Until about two weeks ago, it was unthinkable that a German chancellor would receive roaring applause for a €100-billion military expansion. You know there’s a bug in the simulation when it remains unthinkable the say the same for solar panels and building insulation, even though the link between climate and security has never been clearer and more urgent.
This should be the Greens time to shine. In 2011, their allies in the Atomkraft? Nein, Danke movement had a meltdown over a freak accident caused by a perfect storm of geological events unique to where it happened — a half-a-world away. The tsunami of protest that resulted compelled Merkel’s second government to accelerate the closure of the country’s nuclear power plants, in a knee-jerk policy change that can only be described as an act of environmental populism.
The shortcomings of this decision have been evident for years, as Germany has routinely missed its climate targets by needing to rely more on coal and gas, the pollution from which is arguably deadlier than radioactive fallout from a nuclear accident, in the sense that the former will definitely and always happen, whereas the latter will not.
If only we could have known then that the very year set to turn out the lights of the last reactors would be the same in which Russia literally launched a petro-funded war.
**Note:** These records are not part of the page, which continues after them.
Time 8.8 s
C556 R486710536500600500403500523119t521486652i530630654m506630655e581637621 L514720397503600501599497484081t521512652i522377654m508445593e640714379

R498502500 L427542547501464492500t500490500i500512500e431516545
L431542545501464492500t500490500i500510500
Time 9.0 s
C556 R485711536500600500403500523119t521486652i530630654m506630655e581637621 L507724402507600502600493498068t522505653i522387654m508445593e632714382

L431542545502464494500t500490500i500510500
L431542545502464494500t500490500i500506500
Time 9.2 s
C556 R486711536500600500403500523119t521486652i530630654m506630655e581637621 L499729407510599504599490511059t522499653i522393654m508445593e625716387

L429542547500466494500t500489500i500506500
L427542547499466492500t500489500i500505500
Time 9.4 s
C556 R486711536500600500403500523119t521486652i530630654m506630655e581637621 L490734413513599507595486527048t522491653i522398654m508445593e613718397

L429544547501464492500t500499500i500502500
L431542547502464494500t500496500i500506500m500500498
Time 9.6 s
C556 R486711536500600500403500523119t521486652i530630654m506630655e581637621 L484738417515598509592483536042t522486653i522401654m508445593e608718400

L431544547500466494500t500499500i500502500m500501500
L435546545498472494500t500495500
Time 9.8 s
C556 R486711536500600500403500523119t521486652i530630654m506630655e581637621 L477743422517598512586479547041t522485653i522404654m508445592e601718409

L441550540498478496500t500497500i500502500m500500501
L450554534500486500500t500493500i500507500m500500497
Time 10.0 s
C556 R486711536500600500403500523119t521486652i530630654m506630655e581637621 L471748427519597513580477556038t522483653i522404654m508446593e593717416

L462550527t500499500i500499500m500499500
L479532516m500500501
What fatal irony it would be should something go terribly wrong with any of Ukraine’s 15 nuclear reactors as the result of Russian aggression paid in part by Germany’s purchase of Russian gas, which it’s extra reliant since shutting down its own reactors out of fear of something going terribly wrong with them.
For a country that really dislikes risk, that’s a pretty lousy risk assessment.
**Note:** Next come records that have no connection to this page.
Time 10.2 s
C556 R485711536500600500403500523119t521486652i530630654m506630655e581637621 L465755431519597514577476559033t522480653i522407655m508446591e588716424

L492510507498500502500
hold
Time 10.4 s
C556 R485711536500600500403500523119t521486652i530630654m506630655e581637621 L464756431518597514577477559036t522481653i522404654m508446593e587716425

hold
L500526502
Fukushima was able to very quickly change Merkel’s thinking on the nuclear issue, but a far more direct and real threat literally one country over has not moved the corresponding needle much. The Greens’ Robert Habeck, who runs the economics and climate ministry, has zero interest in flirting with nuclear power again (though by this point there’s so little left it really wouldn’t do much), but extending existing coal and developing new sources of gas are somehow palatable.
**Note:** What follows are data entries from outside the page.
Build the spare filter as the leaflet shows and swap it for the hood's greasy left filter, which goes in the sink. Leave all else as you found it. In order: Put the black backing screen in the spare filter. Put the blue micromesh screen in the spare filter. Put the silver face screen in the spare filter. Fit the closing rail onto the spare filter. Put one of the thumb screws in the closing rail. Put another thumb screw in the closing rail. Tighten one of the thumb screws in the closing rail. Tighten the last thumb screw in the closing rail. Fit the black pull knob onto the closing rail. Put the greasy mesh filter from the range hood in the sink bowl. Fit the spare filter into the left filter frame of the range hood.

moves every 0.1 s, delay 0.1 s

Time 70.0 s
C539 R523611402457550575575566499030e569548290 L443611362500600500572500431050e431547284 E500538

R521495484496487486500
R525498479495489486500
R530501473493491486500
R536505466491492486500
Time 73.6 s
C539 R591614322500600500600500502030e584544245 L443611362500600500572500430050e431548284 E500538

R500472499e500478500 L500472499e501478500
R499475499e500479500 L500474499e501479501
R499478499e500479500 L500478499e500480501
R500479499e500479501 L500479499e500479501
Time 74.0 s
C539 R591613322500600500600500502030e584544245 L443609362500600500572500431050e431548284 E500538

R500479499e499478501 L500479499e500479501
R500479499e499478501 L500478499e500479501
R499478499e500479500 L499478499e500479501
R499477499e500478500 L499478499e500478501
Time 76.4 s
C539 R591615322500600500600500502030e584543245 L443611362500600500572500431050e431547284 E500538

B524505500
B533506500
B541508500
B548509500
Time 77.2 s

It seems the Realos really have vanquished the Fundis, at last.
True, Christian Lindner, the finance minister who seems lately to have woken up from a terrible night with the Ghost of Christmas Past, followed up Scholz’s performance with remarks of his own, in which he rebranded renewables as “freedom energy.” He later promised Habeck €200 billion for climate change initiatives between now and 2026. Good stuff that at least sounds like a lot, though it would have packed more punch coming from Scholz’s soapbox than during a TV interview with his chief federal accountant.
While Germans, both in polls and anecdotally, say they are ready to sacrifice some comfort to decouple from Russian fossil fuels, no one is asking them to put on a sweater and drop the thermostat a degree. And they are definitely not being asked to drive slower, as Greenpeace has suggested as a half-step towards reducing fuel consumption, which everyone knows will come to pass in Germany shortly after the United States bans private ownership of military-grade assault rifles.
With the Russia-friendly, peacenik SPD proposing military expansion, the environmentalist Greens considering coal and gas, and the liberal FDP agreeing to dole out the money, I suppose there’s some solace in seeing that German politics hasn’t become as intransigent as in some other, rustier democracies. Certain priorities may still need a bake sale to get done, but at least Germany’s military appears in good shape to confront the climate conflicts to come, even if it’s useless at deterring Russian aggression right now.